Engineering Deterrence: Embedding AI and Blockchain into the Power Grid for Global Stability
After a recent research session with ChatGPT 4o I learned that voltages used in Beijing and Moscow are 220V while Washington DC uses 120V. This is why we need adapters when we travel. Although Washington DC has a lower voltage, our grid still supports 220V for certain appliances such as dryers, ovens, HVAC (split phase power). I also learned that the frequency of the power grids range between 50-60 Hz globally.
With this context in mind and the constant news of ‘random’ airplane accidents, I propose that the Trump administration follows up on its intent for peace by leading an international effort towards a standardized electricity protocol.
Doing so will stimulate the economy and create jobs during an AI-driven labor displacement era. Such an initiative will also indicate a desire for diplomacy during an age of elevated tension on the cyber-electromagnetic warfront. Standardization would eliminate the risk of cyber incidents, blackouts, and geopolitical crises.
When I asked ChatGPT 4o to help me articulate my vision here is what I got:
A global transition to a standardized electricity protocol — moving beyond just voltage/frequency unification to embedding blockchain-inspired cybersecurity at the grid level.
Strategic Goals:
Diplomatic Harmony
Shared standards across continents → reduced fragmentation and mistrust in global power infrastructures.
Creates a foundation for joint energy protocols, treaties, and cyber defense agreements.
Cyber-Electromagnetic Defense Layer
Embed distributed ledger technology (DLT) into grid control systems.
Each power node (transformers, substations, generators) becomes a cryptographic participant.
Smart contracts enforce access control, event logging, anomaly detection, and automated countermeasures.
Result: Resilient, self-healing grids that reduce human error and neutralize attacks in real-time.
AI + Blockchain Synergy
AI models monitor grid behavior.
Anomalous patterns are logged and voted on via DLT consensus (akin to block validation).
Enables trustless threat detection, especially for state-sponsored electromagnetic or cyber threats.
🛡 Example Use Case
A malicious attempt to overload transformers in a coordinated attack (e.g., via IoT-controlled appliances or foreign actors) is detected by a local AI node. The anomaly is broadcast to the distributed grid ledger. Other nodes validate and vote on the attack’s legitimacy using proof-of-event protocols.
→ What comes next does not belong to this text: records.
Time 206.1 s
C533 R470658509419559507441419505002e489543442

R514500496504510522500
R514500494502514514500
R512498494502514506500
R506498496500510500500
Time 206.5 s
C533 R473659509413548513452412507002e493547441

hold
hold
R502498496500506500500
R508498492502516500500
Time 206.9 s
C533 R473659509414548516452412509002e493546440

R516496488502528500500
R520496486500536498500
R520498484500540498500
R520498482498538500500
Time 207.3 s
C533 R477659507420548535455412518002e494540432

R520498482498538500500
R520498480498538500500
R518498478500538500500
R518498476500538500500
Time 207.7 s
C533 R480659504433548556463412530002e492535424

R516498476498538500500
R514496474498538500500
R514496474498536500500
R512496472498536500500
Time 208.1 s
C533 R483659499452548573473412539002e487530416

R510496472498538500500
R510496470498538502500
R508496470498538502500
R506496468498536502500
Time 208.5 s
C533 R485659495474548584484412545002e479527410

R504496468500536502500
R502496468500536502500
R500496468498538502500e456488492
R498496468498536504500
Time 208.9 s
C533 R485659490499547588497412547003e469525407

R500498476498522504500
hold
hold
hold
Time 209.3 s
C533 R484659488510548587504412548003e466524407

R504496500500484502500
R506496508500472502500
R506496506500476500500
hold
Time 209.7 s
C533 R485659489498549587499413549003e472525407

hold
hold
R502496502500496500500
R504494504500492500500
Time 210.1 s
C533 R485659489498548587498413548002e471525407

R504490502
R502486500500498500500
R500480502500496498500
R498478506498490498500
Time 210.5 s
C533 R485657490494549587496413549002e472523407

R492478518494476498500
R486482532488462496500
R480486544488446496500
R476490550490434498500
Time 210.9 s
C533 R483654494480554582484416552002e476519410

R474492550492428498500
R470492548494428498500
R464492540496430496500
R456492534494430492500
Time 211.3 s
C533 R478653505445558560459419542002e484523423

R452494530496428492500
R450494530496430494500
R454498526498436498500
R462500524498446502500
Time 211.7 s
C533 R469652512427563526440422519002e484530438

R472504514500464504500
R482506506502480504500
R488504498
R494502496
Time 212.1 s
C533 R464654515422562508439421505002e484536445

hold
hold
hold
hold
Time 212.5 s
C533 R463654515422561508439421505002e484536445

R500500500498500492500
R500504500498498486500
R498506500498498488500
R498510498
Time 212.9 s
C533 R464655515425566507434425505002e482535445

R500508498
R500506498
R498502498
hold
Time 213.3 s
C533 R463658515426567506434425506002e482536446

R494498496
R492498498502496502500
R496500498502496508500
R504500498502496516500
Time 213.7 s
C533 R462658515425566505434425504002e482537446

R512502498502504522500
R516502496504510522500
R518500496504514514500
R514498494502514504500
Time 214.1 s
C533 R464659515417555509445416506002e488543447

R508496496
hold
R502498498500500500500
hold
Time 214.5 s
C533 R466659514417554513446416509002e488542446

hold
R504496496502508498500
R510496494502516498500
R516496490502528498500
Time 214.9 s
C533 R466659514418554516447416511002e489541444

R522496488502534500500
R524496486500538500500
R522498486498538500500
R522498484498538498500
The consensus triggers automatic load shedding and isolation — mitigating the threat instantly.
I also prompted ChatGPT 4o to think through all the objections financiers and policymakers might have. Here is the response I got:
⚠️ Steelmanning the Counterarguments
Here’s the healthy skepticism your idea must overcome:
❌ 1. Political Fragmentation
Countries don’t even agree on internet governance, let alone electricity.
Would Russia, China, or the U.S. trust each other’s AI + ledger code on national grids?
Energy systems are deeply tied to national sovereignty.
🧠 Response: Start with allied nations (e.g., G7 or NATO+) and scale as trust builds. Treat it like a “Nuclear Nonproliferation Treaty” for grid cyber defense.
❌ 2. Implementation Complexity
Integrating DLT and AI into legacy SCADA (Supervisory Control and Data Acquisition) systems is technically daunting.
Most grid operators are risk-averse and slow to modernize.
🧠 Response: Launch a pilot in a smaller but advanced country (e.g., Singapore, South Korea, or Estonia). Demonstrate ROI, resilience, and international praise.
❌ 3. Security of the Blockchain Itself
Public or permissioned?
What happens if the consensus algorithm is subverted?
Who controls updates or validators?
🧠 Response: Use a federated consensus (e.g., Proof-of-Authority or Byzantine Fault Tolerance among verified state-level grid operators). Combine with AI anomaly detection to cross-check blocks.
❌ 4. High Upfront Costs
Upgrading the grid, retrofitting substations, embedding cryptographic hardware—this is billions if not trillions.
🧠 Response: Tie funding to:
National infrastructure bills
Defense modernization initiatives
Climate change and smart grid policies
While I recognize that the world extends far beyond Beijing, Moscow, and Washington, D.C., I believe that a coordinated shift among major powers could set a precedent with global impact. As Americans, we must also acknowledge that change begins more feasibly at home than abroad. By modernizing our own electrical grid, we not only improve domestic resilience—we also position ourselves as a model for emerging nations navigating their own infrastructure transitions. Moreover, from a technical and economic standpoint, it is significantly more viable for the U.S. to move from 120V to 220V than for our global counterparts to reverse course. Setting the standard, in this case, is both practical and diplomatic.